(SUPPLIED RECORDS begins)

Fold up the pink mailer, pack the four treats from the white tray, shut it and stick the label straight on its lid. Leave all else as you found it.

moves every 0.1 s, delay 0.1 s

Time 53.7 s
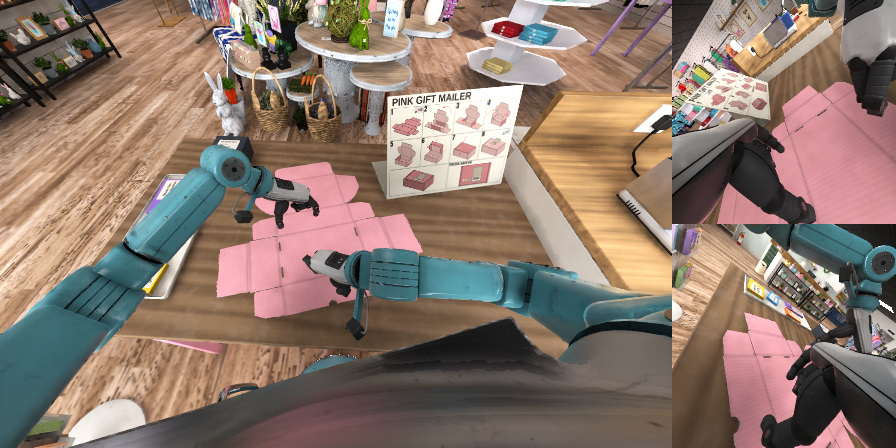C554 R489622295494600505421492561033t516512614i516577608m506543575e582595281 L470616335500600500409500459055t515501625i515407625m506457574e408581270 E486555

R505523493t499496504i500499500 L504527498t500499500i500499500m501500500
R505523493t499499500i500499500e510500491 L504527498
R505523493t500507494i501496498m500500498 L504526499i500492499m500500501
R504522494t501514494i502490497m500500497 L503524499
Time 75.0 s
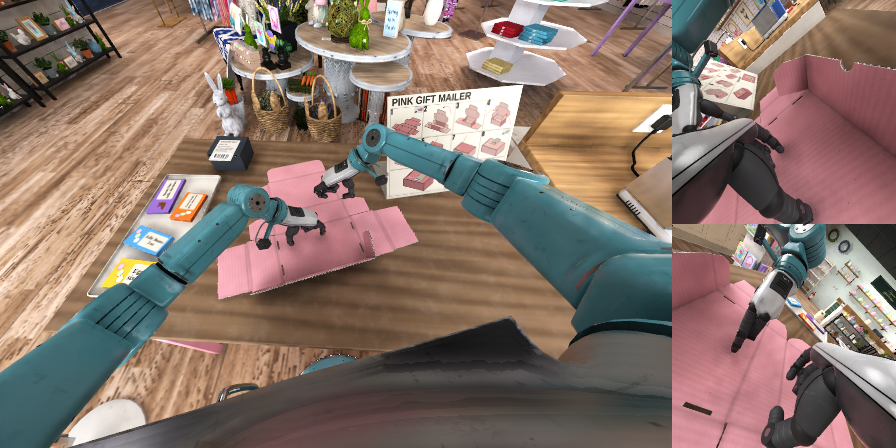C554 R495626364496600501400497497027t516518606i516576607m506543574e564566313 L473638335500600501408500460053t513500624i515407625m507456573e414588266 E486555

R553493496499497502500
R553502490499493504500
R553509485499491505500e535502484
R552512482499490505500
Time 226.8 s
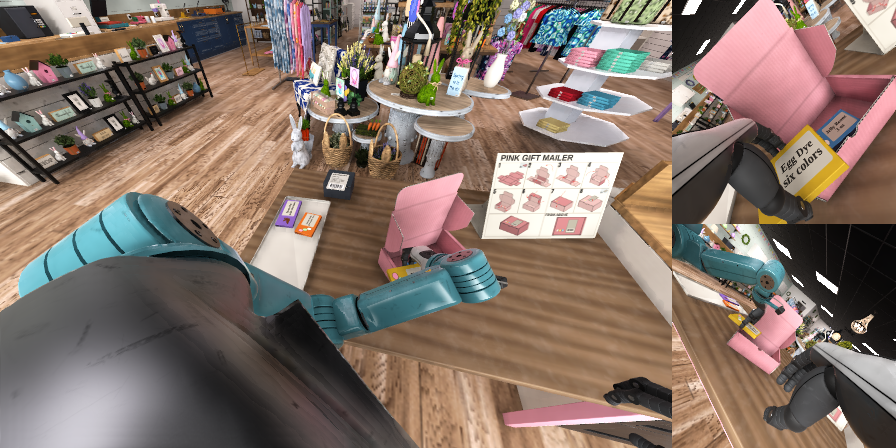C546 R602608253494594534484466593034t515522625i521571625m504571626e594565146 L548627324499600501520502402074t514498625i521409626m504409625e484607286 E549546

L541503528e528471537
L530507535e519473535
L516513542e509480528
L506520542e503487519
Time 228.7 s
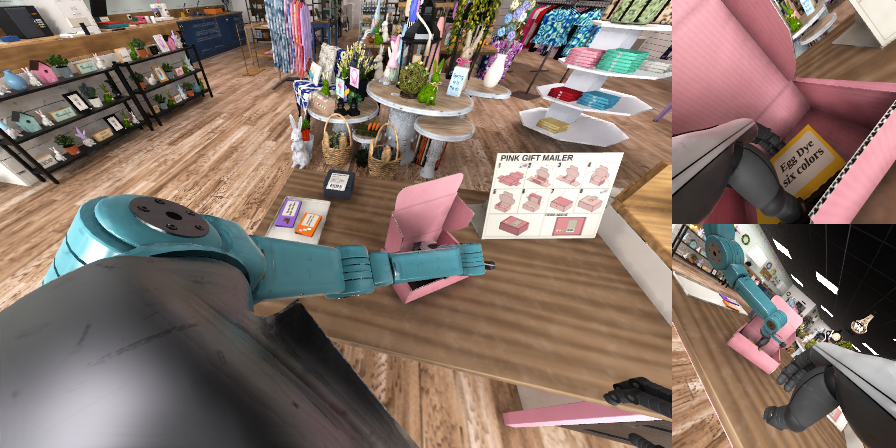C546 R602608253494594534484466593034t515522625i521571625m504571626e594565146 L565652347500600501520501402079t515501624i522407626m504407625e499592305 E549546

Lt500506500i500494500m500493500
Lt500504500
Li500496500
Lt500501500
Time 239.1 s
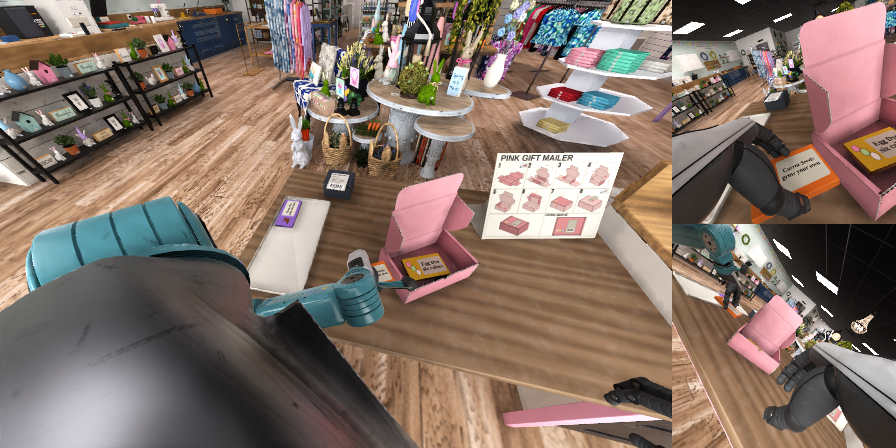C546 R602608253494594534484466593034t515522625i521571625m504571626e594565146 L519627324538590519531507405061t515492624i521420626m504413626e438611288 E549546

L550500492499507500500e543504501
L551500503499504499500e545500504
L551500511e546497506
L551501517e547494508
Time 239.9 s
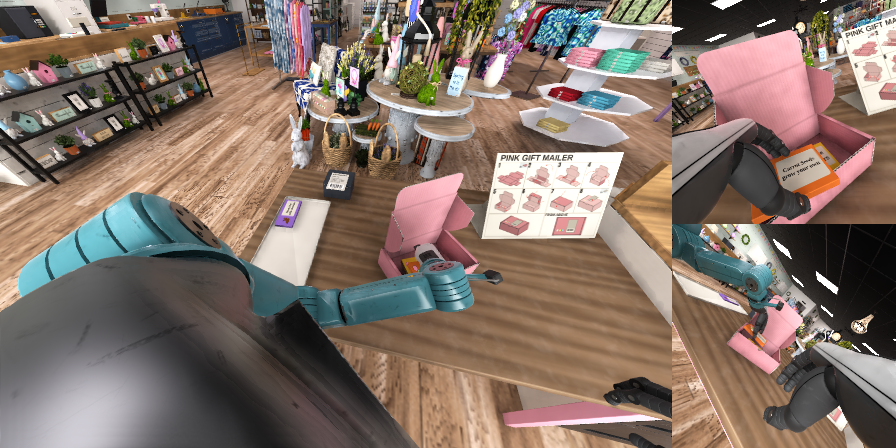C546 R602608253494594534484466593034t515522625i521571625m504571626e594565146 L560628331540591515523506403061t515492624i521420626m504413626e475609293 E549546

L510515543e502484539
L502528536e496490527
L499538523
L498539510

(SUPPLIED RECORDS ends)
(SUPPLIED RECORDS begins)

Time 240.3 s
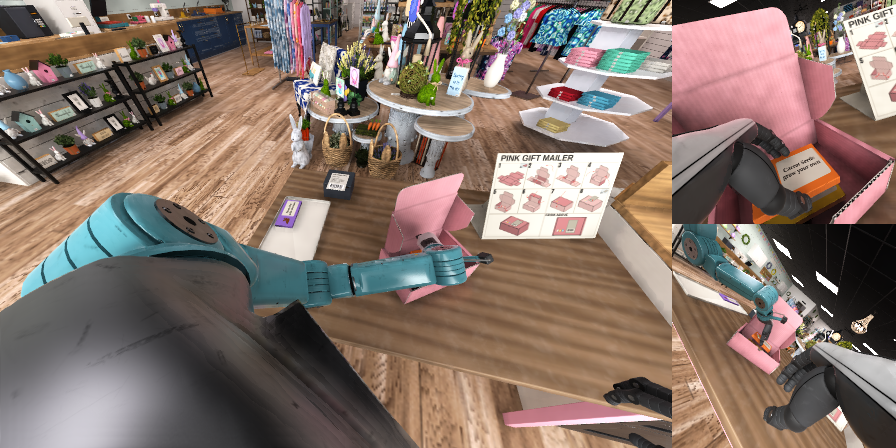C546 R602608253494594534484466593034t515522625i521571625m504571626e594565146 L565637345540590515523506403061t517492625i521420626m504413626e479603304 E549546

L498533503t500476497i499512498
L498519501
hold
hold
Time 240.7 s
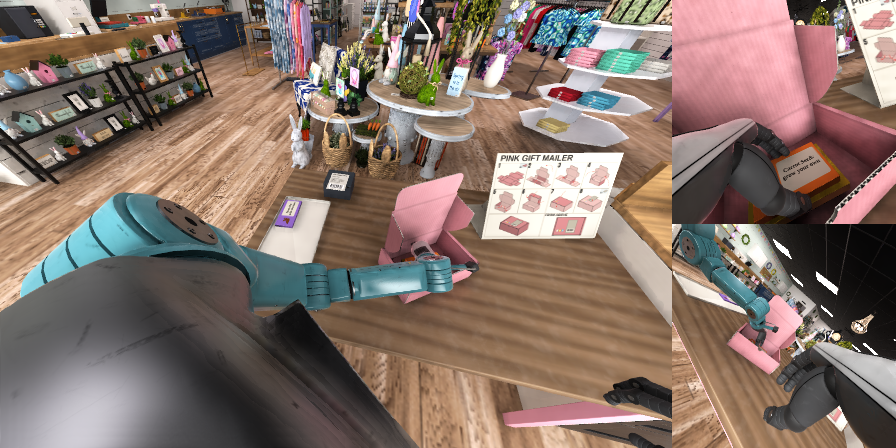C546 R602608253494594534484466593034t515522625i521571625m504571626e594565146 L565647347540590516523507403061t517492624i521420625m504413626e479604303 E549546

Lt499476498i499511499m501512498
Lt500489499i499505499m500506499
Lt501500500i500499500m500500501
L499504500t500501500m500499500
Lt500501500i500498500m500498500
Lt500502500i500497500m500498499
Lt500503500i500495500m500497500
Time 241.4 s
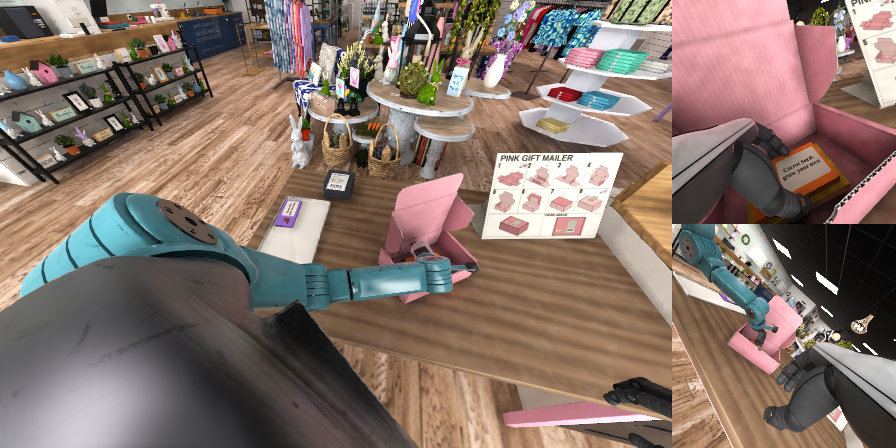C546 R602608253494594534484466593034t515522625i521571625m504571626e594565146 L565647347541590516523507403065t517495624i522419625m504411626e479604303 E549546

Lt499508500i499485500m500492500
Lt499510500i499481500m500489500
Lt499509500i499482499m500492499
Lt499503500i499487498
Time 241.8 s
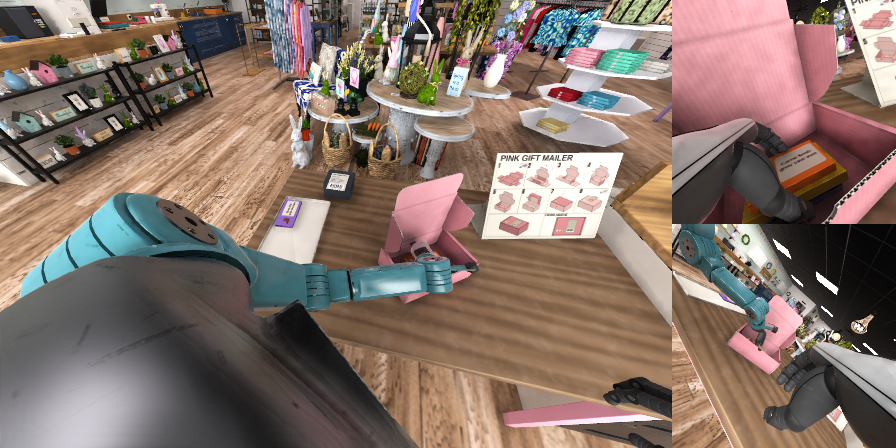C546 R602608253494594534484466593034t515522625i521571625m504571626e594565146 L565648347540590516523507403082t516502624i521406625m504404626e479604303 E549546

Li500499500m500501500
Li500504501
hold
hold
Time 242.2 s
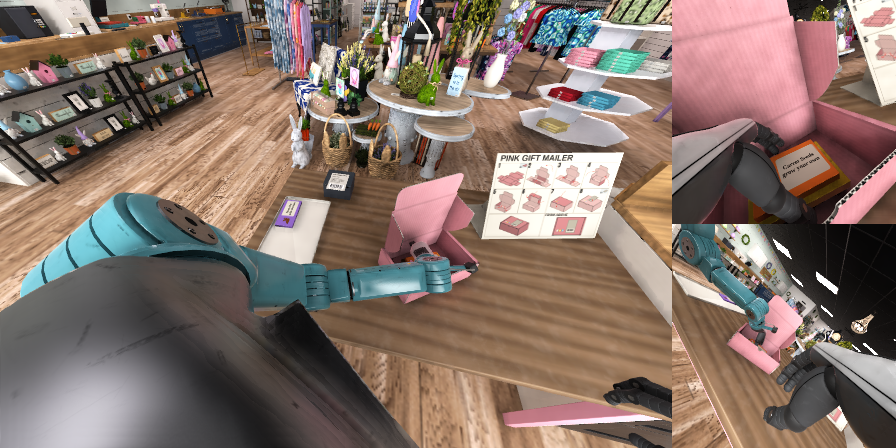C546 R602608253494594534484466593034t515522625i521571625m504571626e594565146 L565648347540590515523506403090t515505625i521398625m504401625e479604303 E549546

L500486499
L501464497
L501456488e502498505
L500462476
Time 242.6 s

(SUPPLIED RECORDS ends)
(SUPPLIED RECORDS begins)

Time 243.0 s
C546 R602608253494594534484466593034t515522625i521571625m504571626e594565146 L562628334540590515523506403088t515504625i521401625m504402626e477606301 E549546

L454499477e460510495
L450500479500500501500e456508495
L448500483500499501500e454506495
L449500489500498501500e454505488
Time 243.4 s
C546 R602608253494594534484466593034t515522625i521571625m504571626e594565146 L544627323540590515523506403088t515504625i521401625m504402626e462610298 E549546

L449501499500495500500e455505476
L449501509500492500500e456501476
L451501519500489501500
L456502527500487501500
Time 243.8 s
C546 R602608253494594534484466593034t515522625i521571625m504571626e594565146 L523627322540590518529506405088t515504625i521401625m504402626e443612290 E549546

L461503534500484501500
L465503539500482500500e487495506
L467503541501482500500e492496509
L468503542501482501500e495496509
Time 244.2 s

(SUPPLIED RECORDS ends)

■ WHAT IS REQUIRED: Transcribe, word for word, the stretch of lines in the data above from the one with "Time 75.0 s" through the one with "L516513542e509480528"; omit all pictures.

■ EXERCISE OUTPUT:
Time 75.0 s
C554 R495626364496600501400497497027t516518606i516576607m506543574e564566313 L473638335500600501408500460053t513500624i515407625m507456573e414588266 E486555

R553493496499497502500
R553502490499493504500
R553509485499491505500e535502484
R552512482499490505500
Time 226.8 s
C546 R602608253494594534484466593034t515522625i521571625m504571626e594565146 L548627324499600501520502402074t514498625i521409626m504409625e484607286 E549546

L541503528e528471537
L530507535e519473535
L516513542e509480528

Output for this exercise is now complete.